Tranexamic acid is administered orally, topically, or intravenously with different venous thromboembolism risk profiles. In a meta-analysis of 276 rhinoplasty patients, tranexamic acid was used intravenously or orally, and there were no thromboembolic events and significant reductions in edema and ecchymosis.[55] In low-risk procedures, such as face lifts and craniosynostosis, there was also a low associated venous thromboembolism risk.[53,54,57]

The effects on high-risk patients undergoing body contouring procedures or free flaps require further study. While there are no adequately powered studies on high-risk plastic surgery patients, intravenous tranexamic acid is associated with a three times higher venous thromboembolism risk in trauma patients.[58] Ausen et al. evaluated the plasma concentration of tranexamic acid in patients after topical versus intravenous administration of tranexamic acid in abdominoplasty patients.

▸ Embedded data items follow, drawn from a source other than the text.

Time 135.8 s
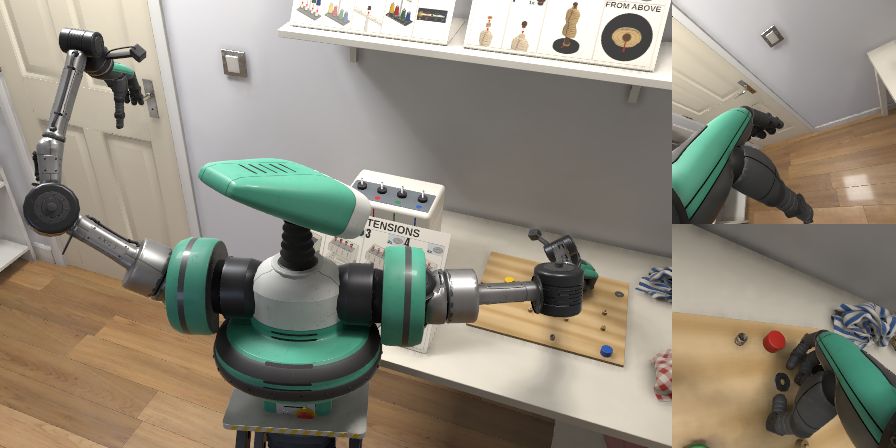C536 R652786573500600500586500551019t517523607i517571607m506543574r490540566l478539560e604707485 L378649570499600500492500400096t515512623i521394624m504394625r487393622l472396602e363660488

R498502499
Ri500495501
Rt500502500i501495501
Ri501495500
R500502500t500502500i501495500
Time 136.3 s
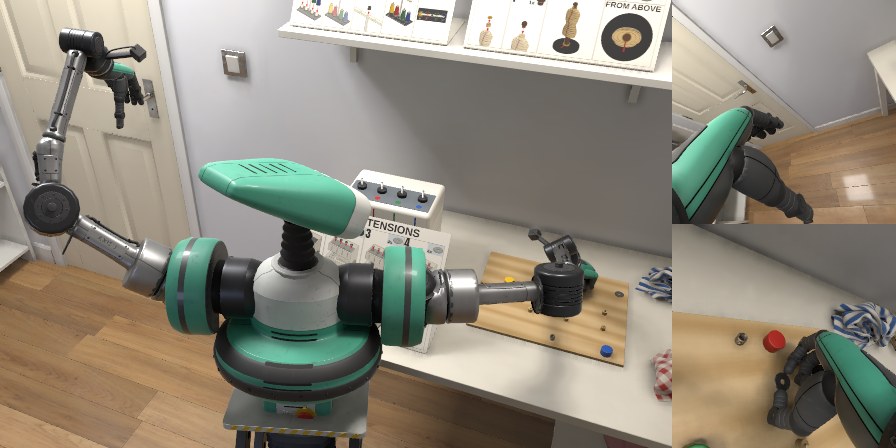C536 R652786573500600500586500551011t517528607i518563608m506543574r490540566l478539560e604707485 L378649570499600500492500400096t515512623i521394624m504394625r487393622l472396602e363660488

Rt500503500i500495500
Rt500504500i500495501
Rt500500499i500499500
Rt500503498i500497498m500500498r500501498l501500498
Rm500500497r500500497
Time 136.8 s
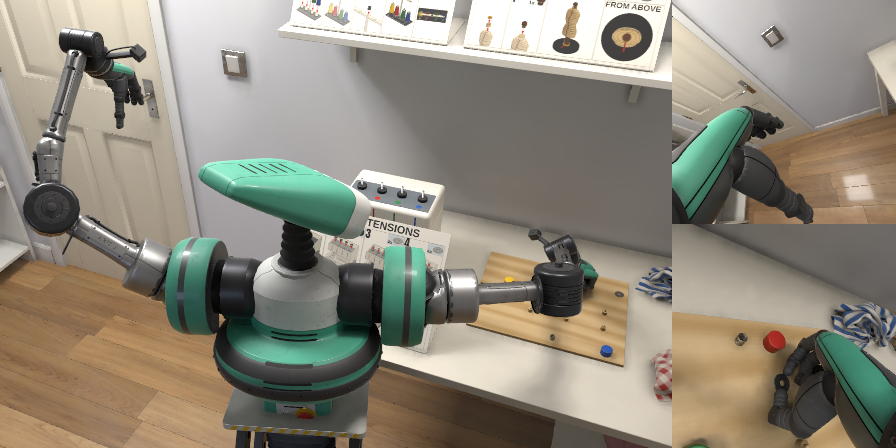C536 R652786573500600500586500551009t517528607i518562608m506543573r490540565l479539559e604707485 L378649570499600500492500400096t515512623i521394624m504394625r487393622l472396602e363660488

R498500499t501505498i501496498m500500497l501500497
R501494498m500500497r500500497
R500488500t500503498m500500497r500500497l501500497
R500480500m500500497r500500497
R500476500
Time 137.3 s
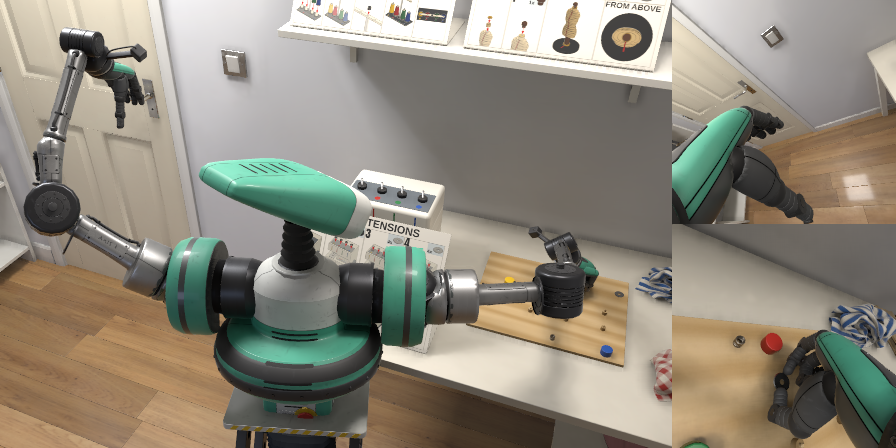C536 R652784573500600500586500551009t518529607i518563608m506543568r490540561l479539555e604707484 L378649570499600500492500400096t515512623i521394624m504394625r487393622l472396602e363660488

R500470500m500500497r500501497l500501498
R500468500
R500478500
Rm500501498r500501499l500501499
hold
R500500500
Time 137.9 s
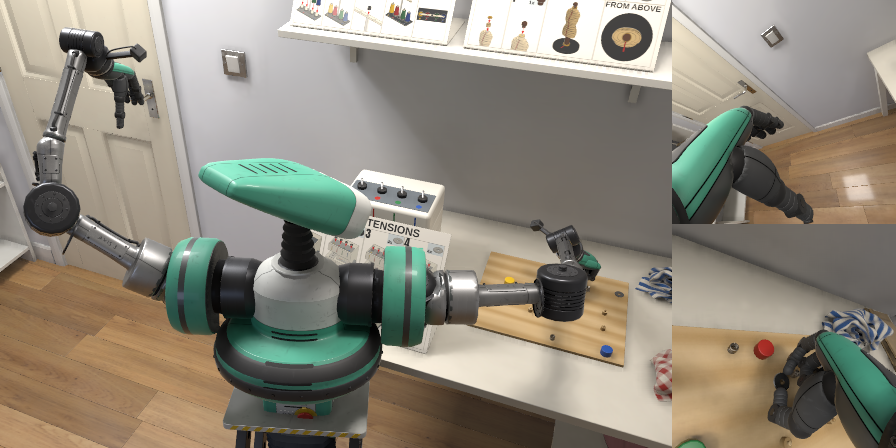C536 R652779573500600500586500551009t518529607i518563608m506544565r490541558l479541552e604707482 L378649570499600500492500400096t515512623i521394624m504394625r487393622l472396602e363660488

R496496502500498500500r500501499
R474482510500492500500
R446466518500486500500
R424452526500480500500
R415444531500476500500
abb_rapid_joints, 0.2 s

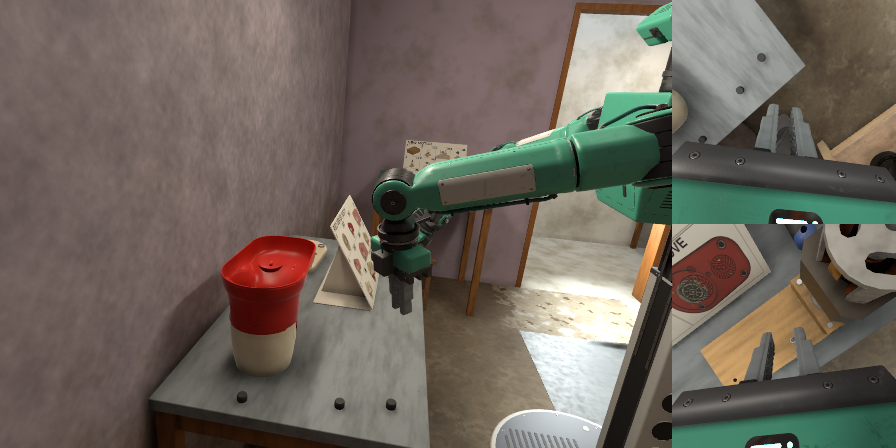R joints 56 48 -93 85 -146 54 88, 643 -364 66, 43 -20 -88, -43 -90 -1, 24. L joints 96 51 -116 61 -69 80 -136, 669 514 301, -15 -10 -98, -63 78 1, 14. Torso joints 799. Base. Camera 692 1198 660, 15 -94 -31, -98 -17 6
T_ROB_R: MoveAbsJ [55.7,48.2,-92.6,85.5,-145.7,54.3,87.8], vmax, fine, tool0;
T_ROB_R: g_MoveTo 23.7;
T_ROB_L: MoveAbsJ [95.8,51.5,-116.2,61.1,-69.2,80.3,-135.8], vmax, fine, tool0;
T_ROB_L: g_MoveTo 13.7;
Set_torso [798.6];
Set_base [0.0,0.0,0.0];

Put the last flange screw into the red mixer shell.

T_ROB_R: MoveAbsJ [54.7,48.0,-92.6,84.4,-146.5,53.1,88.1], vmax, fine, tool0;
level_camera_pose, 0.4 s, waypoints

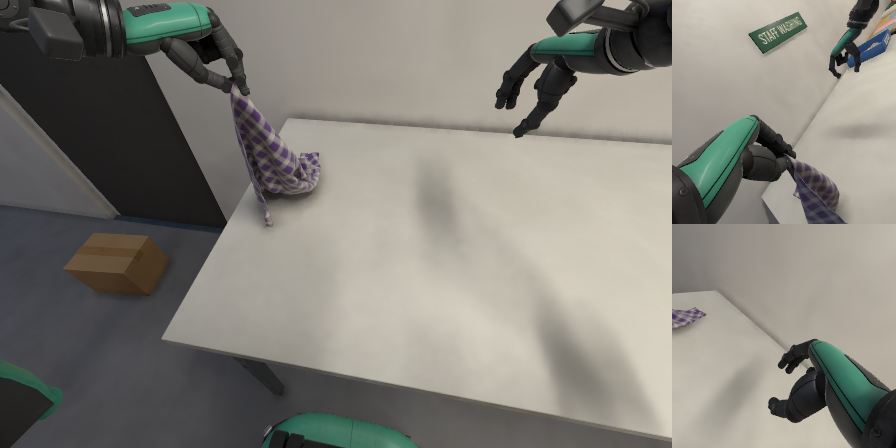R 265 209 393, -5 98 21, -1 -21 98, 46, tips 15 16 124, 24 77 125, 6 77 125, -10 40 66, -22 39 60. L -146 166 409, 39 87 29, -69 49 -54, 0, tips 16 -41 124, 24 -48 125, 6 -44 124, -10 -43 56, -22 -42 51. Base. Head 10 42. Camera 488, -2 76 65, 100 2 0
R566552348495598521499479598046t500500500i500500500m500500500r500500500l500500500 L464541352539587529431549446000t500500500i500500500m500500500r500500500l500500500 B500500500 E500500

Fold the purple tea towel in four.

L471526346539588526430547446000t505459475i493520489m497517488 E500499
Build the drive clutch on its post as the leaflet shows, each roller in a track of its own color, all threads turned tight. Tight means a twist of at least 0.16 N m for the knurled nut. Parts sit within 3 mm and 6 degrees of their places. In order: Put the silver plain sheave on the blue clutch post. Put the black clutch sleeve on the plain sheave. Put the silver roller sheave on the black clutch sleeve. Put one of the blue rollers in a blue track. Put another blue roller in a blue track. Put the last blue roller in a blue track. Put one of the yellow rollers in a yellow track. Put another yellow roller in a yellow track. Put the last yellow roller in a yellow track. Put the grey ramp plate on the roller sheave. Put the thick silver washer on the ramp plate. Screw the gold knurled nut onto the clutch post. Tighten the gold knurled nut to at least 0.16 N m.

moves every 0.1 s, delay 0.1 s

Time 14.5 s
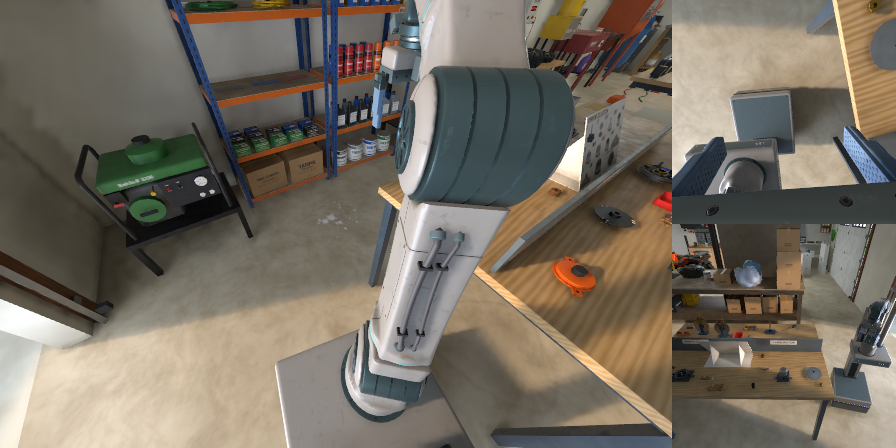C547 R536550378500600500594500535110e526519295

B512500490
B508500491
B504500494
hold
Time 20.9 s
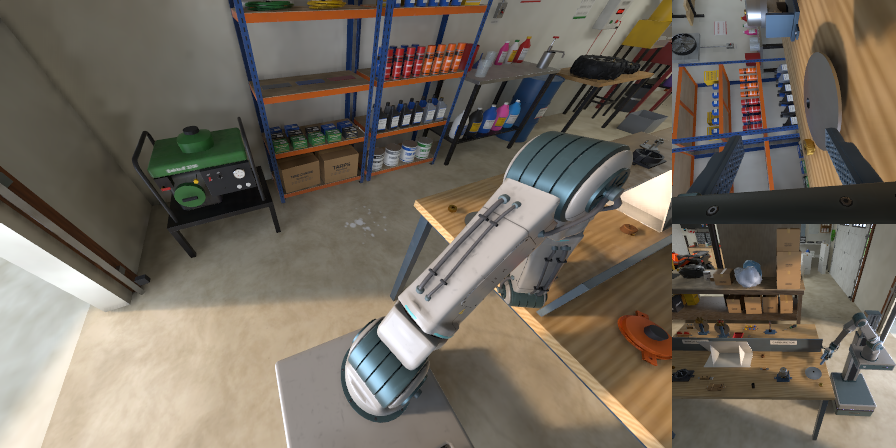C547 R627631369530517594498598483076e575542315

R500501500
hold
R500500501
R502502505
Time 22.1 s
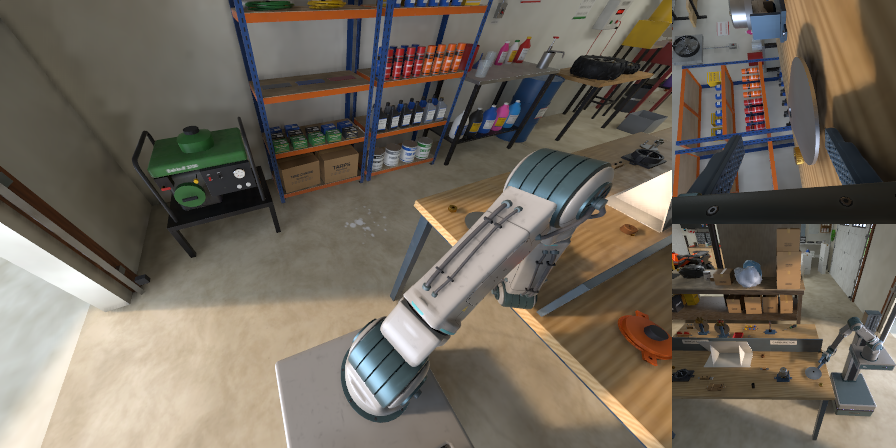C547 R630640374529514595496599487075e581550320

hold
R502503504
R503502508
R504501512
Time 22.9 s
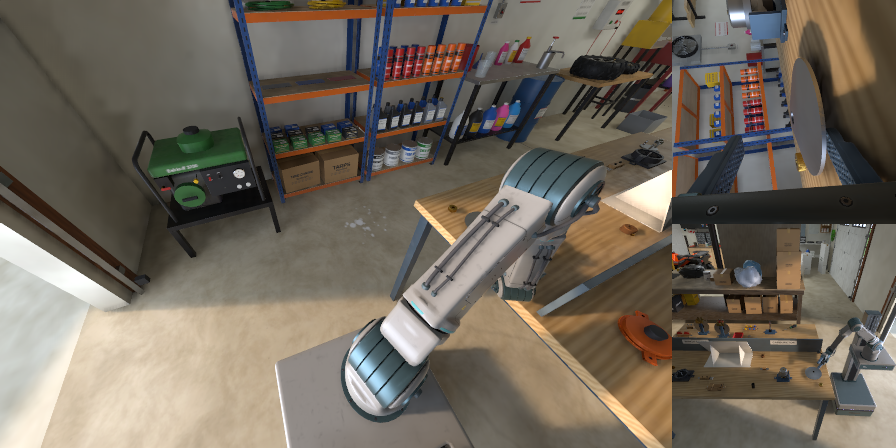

The intravenous group had plasma concentrations more than 10 times greater than those of the other groups.[56] These data agree with meta-analysis studies in orthopedic surgery with patients undergoing total joint replacements.[59,60] Therefore, topical administration may offer an acceptable alternative with similar efficacy. In the absence of firm data regarding plastic surgery patients with high Caprini scores, it would be prudent to avoid intravenous tranexamic acid in these patients. There is insufficient evidence regarding oral administration to make a recommendation.

Validating the risks of general anesthesia, office-based ultrasound, flying, hormone replacement therapy, type of procedure, and use of tranexamic acid represents the next frontier in determining how to manage venous thromboembolism risk in plastic surgery. When patients have a Caprini score equal to or greater than 8, the above risk factors should be taken more seriously and modified when possible (Table 3).